Is speed your main priority, then raid10,f2 raid10,o2 or raid1 would give you most speed during normal operation. This even works if you only have 2 drives.
Is speed with a failed disk a concern, then raid10,o2 could be the choice, as raid10,f2 is somewhat slower in operation, when a disk has failed.
mdadm --create /dev/md4 --chunk=256 -R -l 10 -n 2 -p f2 /dev/sd[ab]5 mdadm --create /dev/md4 --chunk=256 -R -l 10 -n 2 -p o2 /dev/sda5 /dev/sdb5 mdadm --create /dev/md4 --chunk=256 -R -l 5 -n 4 /dev/sd[abcd]5
mdadm has an easy way to generate the /etc/mdadm.conf file, just do:
mdadm --detail --scan > /etc/mdadm.conf
You should have mdadm report if any errors happen. This can be done by adding a MAILADDR line in /etc/mdadm.conf
echo "MAILADDR root" >> /etc/mdadm.conf
Or you could use an email address for the notification instead of root.

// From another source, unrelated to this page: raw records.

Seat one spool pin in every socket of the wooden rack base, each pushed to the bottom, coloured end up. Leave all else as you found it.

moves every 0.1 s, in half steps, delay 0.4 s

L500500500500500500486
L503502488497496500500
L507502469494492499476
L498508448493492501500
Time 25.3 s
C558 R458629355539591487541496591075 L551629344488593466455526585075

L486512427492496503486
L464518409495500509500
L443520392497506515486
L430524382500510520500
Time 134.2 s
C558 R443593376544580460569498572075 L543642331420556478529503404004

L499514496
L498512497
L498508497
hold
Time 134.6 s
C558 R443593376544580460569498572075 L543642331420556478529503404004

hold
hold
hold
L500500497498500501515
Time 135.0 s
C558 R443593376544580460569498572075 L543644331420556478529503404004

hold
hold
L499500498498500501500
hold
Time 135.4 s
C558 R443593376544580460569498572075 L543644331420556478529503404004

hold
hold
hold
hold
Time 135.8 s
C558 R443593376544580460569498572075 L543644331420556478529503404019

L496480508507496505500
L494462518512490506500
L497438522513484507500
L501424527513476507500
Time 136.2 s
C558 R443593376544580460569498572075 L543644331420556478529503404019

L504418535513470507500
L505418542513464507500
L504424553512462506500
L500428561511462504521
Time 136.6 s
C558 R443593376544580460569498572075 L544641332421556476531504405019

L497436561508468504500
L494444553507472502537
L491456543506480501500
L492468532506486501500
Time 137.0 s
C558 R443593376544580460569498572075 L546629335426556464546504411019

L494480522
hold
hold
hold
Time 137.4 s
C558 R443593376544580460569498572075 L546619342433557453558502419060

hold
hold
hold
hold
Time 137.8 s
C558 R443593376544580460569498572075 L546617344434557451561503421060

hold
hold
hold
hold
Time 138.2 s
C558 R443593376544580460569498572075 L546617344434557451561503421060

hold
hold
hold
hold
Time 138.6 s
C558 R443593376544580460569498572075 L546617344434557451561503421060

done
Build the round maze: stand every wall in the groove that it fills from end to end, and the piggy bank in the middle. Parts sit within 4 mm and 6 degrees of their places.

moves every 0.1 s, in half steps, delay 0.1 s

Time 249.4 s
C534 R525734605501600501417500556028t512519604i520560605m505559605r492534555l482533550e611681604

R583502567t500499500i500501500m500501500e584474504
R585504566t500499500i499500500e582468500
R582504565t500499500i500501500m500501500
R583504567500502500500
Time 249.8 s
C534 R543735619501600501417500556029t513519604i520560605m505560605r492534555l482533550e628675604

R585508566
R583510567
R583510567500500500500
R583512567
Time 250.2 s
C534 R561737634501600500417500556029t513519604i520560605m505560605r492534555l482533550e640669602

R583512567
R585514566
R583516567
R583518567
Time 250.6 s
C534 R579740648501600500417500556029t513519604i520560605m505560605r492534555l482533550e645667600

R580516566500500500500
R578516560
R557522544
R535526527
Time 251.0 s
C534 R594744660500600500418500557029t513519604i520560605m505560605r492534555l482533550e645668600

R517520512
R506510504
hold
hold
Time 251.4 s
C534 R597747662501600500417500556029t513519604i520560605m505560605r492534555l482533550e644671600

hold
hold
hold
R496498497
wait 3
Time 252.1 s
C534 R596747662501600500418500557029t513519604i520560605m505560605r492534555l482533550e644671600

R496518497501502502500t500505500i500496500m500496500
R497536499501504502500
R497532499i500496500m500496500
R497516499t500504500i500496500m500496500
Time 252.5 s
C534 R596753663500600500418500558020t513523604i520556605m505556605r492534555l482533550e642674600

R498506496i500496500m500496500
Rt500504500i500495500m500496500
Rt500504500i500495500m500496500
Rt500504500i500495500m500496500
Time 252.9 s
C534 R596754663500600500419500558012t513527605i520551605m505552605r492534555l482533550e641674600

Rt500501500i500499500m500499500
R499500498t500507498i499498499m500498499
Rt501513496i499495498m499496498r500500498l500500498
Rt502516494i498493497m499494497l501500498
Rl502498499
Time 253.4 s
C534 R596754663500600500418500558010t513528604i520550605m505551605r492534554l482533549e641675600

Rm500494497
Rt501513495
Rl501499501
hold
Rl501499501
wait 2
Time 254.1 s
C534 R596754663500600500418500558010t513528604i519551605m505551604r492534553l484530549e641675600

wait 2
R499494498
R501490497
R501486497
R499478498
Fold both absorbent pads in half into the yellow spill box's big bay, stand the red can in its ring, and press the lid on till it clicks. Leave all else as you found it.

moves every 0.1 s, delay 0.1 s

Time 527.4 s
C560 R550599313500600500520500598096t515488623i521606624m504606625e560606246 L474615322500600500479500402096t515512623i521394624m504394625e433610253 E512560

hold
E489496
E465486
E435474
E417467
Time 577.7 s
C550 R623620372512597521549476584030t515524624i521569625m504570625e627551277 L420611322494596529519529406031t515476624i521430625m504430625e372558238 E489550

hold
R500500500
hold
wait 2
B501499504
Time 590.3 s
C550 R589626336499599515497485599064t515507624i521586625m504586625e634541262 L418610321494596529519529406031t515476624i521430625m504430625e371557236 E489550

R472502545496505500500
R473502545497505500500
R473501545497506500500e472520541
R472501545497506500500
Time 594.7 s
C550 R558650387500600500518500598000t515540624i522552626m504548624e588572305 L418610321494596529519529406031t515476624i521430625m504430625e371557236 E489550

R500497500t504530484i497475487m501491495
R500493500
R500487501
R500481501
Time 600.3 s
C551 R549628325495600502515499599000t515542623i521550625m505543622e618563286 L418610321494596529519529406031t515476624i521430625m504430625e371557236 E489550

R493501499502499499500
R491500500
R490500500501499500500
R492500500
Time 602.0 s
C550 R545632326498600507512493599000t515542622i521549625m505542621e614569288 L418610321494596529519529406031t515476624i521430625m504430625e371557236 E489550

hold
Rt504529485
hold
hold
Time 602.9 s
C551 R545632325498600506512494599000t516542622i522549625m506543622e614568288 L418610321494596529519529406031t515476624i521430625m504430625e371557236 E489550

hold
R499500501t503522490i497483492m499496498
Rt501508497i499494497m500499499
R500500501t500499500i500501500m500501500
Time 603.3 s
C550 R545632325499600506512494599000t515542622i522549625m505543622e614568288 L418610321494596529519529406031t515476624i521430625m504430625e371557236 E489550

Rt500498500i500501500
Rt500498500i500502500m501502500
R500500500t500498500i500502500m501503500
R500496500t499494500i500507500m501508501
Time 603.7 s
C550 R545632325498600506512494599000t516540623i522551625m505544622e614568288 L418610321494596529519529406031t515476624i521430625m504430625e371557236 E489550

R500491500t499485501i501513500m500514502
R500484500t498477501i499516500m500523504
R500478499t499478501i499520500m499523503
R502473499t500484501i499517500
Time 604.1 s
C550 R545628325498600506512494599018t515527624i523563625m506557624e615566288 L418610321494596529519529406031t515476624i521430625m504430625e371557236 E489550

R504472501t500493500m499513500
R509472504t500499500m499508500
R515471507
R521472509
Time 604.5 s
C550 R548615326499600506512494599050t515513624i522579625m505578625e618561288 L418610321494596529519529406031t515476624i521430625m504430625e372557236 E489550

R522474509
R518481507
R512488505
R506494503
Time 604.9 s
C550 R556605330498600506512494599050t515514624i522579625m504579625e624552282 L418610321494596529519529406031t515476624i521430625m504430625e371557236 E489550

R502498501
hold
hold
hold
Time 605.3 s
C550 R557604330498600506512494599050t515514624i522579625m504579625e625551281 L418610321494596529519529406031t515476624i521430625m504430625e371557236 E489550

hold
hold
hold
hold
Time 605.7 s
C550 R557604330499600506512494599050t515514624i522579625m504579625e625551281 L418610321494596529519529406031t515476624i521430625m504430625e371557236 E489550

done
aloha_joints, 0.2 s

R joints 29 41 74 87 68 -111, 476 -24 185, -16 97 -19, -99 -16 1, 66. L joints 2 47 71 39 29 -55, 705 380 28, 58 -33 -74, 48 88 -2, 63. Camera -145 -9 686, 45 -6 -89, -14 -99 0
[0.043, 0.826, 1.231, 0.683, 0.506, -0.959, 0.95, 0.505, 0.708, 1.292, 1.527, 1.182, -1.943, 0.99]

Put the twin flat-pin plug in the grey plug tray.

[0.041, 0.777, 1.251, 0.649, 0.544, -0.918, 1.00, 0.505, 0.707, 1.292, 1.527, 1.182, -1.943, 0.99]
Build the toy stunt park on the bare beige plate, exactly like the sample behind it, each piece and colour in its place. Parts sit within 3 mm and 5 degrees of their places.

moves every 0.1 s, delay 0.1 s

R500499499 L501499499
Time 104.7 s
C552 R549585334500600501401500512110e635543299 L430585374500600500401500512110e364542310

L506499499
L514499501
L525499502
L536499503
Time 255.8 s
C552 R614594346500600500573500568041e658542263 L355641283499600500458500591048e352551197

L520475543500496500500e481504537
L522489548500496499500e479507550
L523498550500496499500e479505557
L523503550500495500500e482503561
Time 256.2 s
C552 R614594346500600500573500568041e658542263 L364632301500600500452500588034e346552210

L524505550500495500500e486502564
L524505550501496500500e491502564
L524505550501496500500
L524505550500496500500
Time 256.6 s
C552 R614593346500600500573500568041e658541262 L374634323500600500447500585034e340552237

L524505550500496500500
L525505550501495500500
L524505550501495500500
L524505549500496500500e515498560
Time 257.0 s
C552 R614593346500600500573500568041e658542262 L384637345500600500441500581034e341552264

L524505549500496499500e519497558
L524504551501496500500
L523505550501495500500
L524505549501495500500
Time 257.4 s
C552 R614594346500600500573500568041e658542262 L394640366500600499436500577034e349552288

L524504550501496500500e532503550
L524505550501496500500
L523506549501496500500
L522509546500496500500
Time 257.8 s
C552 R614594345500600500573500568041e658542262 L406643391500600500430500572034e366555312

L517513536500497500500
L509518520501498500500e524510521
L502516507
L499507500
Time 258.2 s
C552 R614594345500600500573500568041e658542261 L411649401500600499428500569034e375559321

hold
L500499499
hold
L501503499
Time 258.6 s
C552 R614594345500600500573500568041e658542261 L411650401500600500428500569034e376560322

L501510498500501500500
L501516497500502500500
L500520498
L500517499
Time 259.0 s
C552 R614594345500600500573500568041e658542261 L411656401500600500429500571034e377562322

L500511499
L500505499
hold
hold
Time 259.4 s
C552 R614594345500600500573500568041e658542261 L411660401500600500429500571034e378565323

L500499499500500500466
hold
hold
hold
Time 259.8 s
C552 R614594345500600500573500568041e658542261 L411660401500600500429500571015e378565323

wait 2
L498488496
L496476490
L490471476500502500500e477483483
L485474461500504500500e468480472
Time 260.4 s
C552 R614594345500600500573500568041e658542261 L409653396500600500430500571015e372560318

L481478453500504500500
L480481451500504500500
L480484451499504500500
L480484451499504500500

Start monitoring the raids eg by:
mdadm --monitor --scan --daemonise
Test that email notification is done by
mdadm --monitor --scan --test
Recommendations for the setup of larger servers
Given a larger server setup, with more disks, it is possible to survive more than one disk failure. The raid6 array type can be used to be able to survive 2 disk failures, at the expense of the space of 2 disks. The /boot, root and swap partitions can be set up with more disks, for example a /boot partition made up from a raid1 of 3 disks, and root and swap partitons made up from raid10,f3 arrays. Given that raid6 cannot survive more than the failures of 2 disks, the system disks need not be prepared for more than 2 disk failures either, and you can use the rest of the disk IO capacity to speed up the system.